President of Tunisian Human Rights League, (2000–2011)

Personal details
- Born: 1950 (age 75–76) Hajeb El Ayoun (Tunisia)
- Occupation: Lawyer
- Profession: Human right activist politician

= Mokhtar Trifi =

Mokhtar Trifi (مختار الطريفي), born in 1950 in Hajeb El Ayoun near Kairouan, is a Tunisian lawyer. From 2000 to 2011, he chaired the Tunisian Human Rights League.

== Biography ==
=== Education and activities ===
Mokhtar Trifi was born in the rural municipality of Hajeb El Ayoun in 1950. He was from a wealthy farmer's family, so as a child he did not have to participate in farm work. Instead he and his brothers lived with their uncle to attend school.

His grandfather, who was a vigorous nationalist, had to go underground to escape the La Main Rouge. Mokhtar followed his education and entered Kairouan High School. After graduating he began to study law at the Tunis campus. He participated in many student meetings, that led to his arrest in November 1973. After completing his military service, he could not resume his studies for he had been dismissed from all Tunisian universities because of its commitment to the General Union of Tunisian Students. Mokhtar Trifi's professional career began in the field of journalism. In 1976, he was a freelancer in the daily Assabah which he returned in 1982 on the grounds of his serious activity. He then became the editor of the newspaper Le Maghreb and the weekly Al Mawkif but "the difficulties of publication made him move away from journalism".

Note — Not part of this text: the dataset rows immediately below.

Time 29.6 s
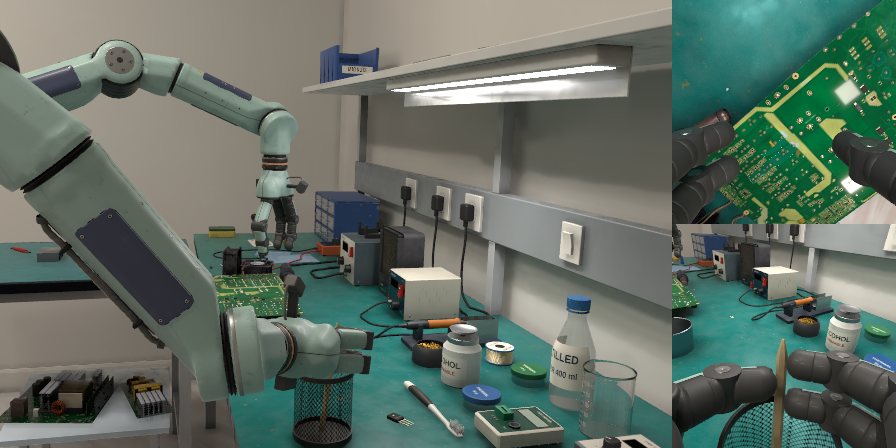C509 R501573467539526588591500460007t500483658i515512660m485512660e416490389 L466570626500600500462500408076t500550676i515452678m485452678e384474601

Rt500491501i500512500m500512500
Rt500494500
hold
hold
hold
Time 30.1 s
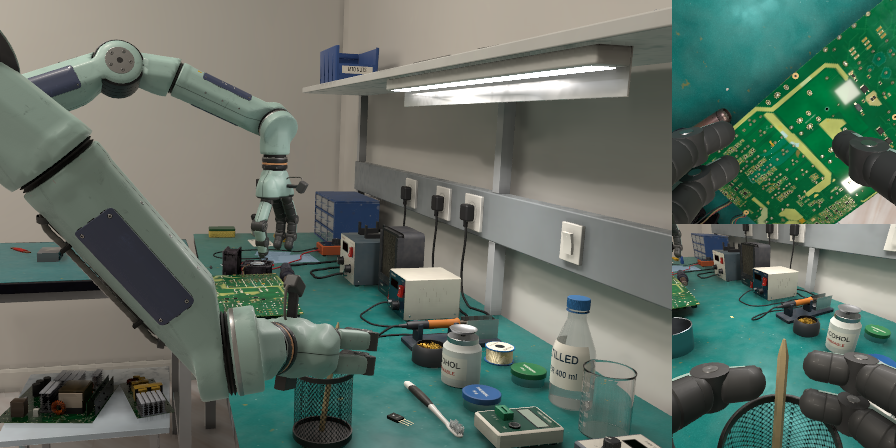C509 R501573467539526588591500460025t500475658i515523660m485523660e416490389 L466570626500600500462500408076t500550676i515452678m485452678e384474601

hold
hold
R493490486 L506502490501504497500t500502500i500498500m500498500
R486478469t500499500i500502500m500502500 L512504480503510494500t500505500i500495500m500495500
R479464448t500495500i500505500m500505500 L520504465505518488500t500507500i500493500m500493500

Mokhtar Trifi could, eventually, finish his studies and became a lawyer. He thus led to defend trade unionists or opponents, left or Islamists, in the government of Zine el-Abidine Ben Ali.

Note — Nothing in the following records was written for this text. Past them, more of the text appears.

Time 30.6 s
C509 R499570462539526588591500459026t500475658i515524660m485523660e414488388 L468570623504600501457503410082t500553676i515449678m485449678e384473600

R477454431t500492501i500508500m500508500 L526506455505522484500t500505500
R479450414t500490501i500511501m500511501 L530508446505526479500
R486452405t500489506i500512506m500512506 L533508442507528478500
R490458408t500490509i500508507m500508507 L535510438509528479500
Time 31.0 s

== Leaders of Tunisian League of Human Rights ==
At the 5th Congress of the Tunisian League of Human Rights (LTDH), in October 2000 Mokhtar Trifi was elected president of the league. This was after twenty years of investment in this association. He wins against Fadhel Ghedamsi that the power in place hoped to see devoted.

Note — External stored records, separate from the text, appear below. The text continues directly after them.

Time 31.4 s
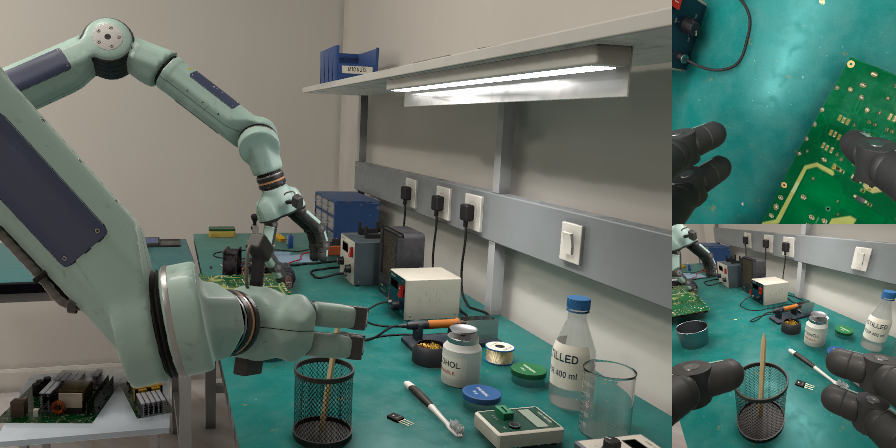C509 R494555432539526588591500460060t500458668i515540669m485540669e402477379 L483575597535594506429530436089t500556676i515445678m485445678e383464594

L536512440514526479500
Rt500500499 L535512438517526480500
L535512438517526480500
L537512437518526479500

As president of the LTDH he is "led to denounce systematically trials and human rights violations".

In 2011, after the fall of Ben Ali, Trifi attended the inauguration of the place Mohamed-Bouazizi in Paris by the mayor of the city, Bertrand Delanoë. He criticized the position of France during the Tunisian revolution, recalling the state visit of Nicolas Sarkozy in 2008.

At the Sixth Congress of the LTDH, 23 September 2011, Trifi did not stand, Abdessattar Ben Moussa was elected as the president. Mokhtar Trifi became Honorary President of the LTDH.

=== After 2011 ===
In 2013, Mokhtar Trifi was part of the defense group in charge of the Chokri Belaid case, the lawyer and Tunisian politician whose murder on 6 February of that year, caused a serious government crisis. He claimed that the Ministry of the Interior has concealed that the kind of weapon used for the assassination is only used by members of the national security. After the resignation of the Ali Laarayedh Cabinet, Mokhtar Trifi was one of the candidates with Chawki Tabib, suggested by the Popular Front for the post of head of government On 22 January 2014, he became president of the office of the International Federation for Human Rights.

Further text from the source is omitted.